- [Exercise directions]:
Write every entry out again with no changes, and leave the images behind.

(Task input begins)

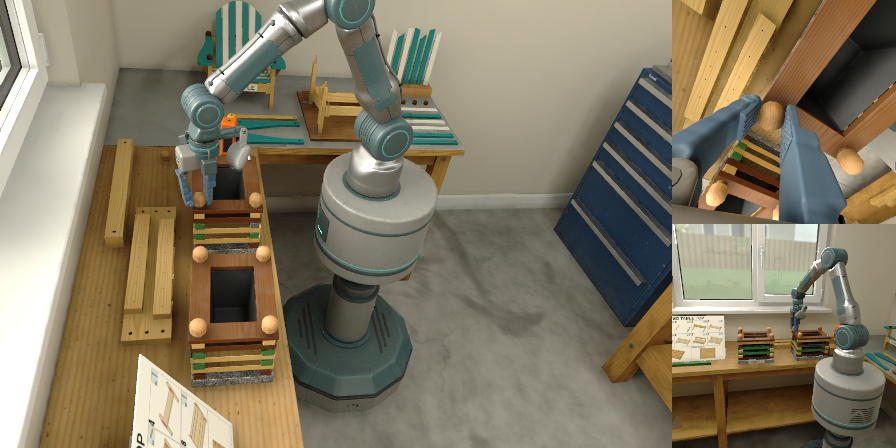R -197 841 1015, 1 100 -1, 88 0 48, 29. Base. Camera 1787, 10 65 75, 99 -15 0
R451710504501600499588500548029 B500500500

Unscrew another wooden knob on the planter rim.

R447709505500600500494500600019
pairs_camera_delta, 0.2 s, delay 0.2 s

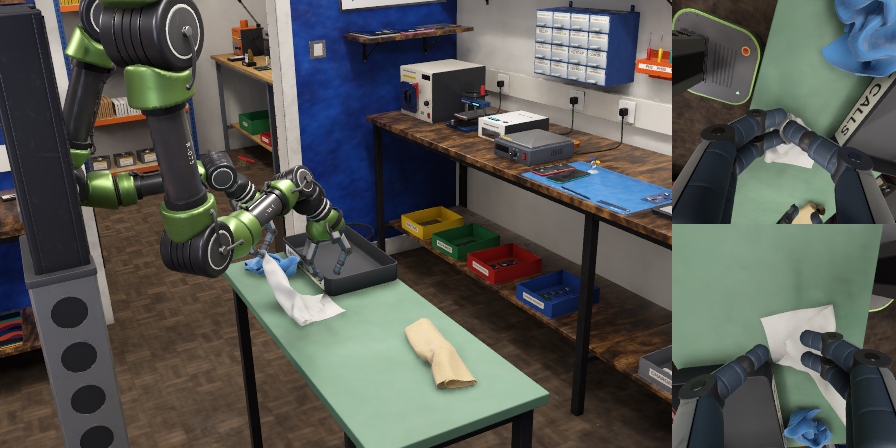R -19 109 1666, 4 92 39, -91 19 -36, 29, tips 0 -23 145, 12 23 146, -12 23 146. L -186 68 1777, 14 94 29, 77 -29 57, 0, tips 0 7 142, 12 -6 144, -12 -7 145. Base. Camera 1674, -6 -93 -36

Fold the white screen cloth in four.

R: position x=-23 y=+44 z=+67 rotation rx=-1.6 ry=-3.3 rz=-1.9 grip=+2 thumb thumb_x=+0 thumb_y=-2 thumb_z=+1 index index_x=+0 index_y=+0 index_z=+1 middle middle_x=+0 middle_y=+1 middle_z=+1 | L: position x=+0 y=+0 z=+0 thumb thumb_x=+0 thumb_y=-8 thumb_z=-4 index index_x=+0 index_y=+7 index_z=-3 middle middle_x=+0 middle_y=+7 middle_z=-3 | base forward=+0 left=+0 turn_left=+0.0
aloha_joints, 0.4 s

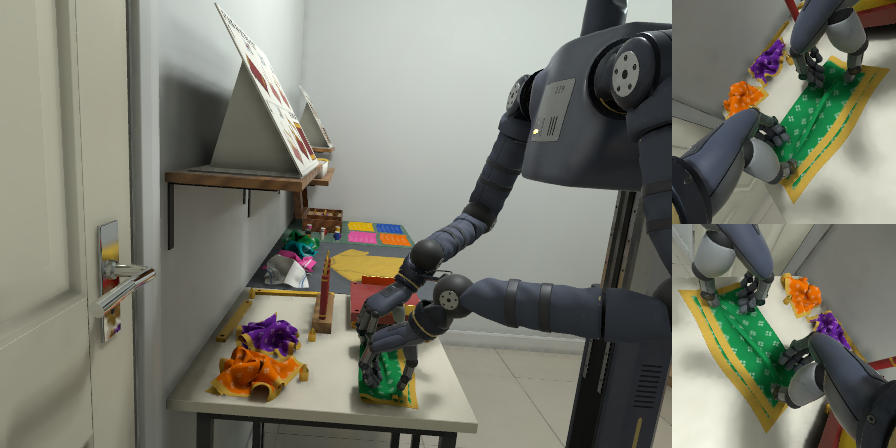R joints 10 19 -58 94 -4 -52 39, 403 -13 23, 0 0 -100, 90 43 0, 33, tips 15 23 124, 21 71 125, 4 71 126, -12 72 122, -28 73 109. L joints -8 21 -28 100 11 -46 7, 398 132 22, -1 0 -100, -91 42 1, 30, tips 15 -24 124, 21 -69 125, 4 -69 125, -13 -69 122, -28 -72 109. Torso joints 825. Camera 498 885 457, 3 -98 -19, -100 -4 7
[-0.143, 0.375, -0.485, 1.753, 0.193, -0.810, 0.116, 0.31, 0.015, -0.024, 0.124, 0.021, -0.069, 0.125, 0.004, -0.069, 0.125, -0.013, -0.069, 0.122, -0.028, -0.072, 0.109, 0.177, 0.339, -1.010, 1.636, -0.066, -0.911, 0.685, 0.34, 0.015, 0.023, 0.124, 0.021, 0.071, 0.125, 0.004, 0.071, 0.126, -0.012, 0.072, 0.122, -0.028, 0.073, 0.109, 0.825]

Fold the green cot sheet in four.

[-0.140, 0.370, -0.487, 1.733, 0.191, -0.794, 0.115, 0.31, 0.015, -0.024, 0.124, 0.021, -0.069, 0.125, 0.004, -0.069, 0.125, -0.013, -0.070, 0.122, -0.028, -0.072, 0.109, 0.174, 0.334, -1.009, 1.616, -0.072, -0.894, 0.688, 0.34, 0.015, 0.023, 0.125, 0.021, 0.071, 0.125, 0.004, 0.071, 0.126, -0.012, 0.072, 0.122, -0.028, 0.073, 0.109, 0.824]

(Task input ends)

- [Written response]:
R -197 841 1015, 1 100 -1, 88 0 48, 29. Base. Camera 1787, 10 65 75, 99 -15 0
R451710504501600499588500548029 B500500500

Unscrew another wooden knob on the planter rim.

R447709505500600500494500600019
pairs_camera_delta, 0.2 s, delay 0.2 s

R -19 109 1666, 4 92 39, -91 19 -36, 29, tips 0 -23 145, 12 23 146, -12 23 146. L -186 68 1777, 14 94 29, 77 -29 57, 0, tips 0 7 142, 12 -6 144, -12 -7 145. Base. Camera 1674, -6 -93 -36

Fold the white screen cloth in four.

R: position x=-23 y=+44 z=+67 rotation rx=-1.6 ry=-3.3 rz=-1.9 grip=+2 thumb thumb_x=+0 thumb_y=-2 thumb_z=+1 index index_x=+0 index_y=+0 index_z=+1 middle middle_x=+0 middle_y=+1 middle_z=+1 | L: position x=+0 y=+0 z=+0 thumb thumb_x=+0 thumb_y=-8 thumb_z=-4 index index_x=+0 index_y=+7 index_z=-3 middle middle_x=+0 middle_y=+7 middle_z=-3 | base forward=+0 left=+0 turn_left=+0.0
aloha_joints, 0.4 s

R joints 10 19 -58 94 -4 -52 39, 403 -13 23, 0 0 -100, 90 43 0, 33, tips 15 23 124, 21 71 125, 4 71 126, -12 72 122, -28 73 109. L joints -8 21 -28 100 11 -46 7, 398 132 22, -1 0 -100, -91 42 1, 30, tips 15 -24 124, 21 -69 125, 4 -69 125, -13 -69 122, -28 -72 109. Torso joints 825. Camera 498 885 457, 3 -98 -19, -100 -4 7
[-0.143, 0.375, -0.485, 1.753, 0.193, -0.810, 0.116, 0.31, 0.015, -0.024, 0.124, 0.021, -0.069, 0.125, 0.004, -0.069, 0.125, -0.013, -0.069, 0.122, -0.028, -0.072, 0.109, 0.177, 0.339, -1.010, 1.636, -0.066, -0.911, 0.685, 0.34, 0.015, 0.023, 0.124, 0.021, 0.071, 0.125, 0.004, 0.071, 0.126, -0.012, 0.072, 0.122, -0.028, 0.073, 0.109, 0.825]

Fold the green cot sheet in four.

[-0.140, 0.370, -0.487, 1.733, 0.191, -0.794, 0.115, 0.31, 0.015, -0.024, 0.124, 0.021, -0.069, 0.125, 0.004, -0.069, 0.125, -0.013, -0.070, 0.122, -0.028, -0.072, 0.109, 0.174, 0.334, -1.009, 1.616, -0.072, -0.894, 0.688, 0.34, 0.015, 0.023, 0.125, 0.021, 0.071, 0.125, 0.004, 0.071, 0.126, -0.012, 0.072, 0.122, -0.028, 0.073, 0.109, 0.824]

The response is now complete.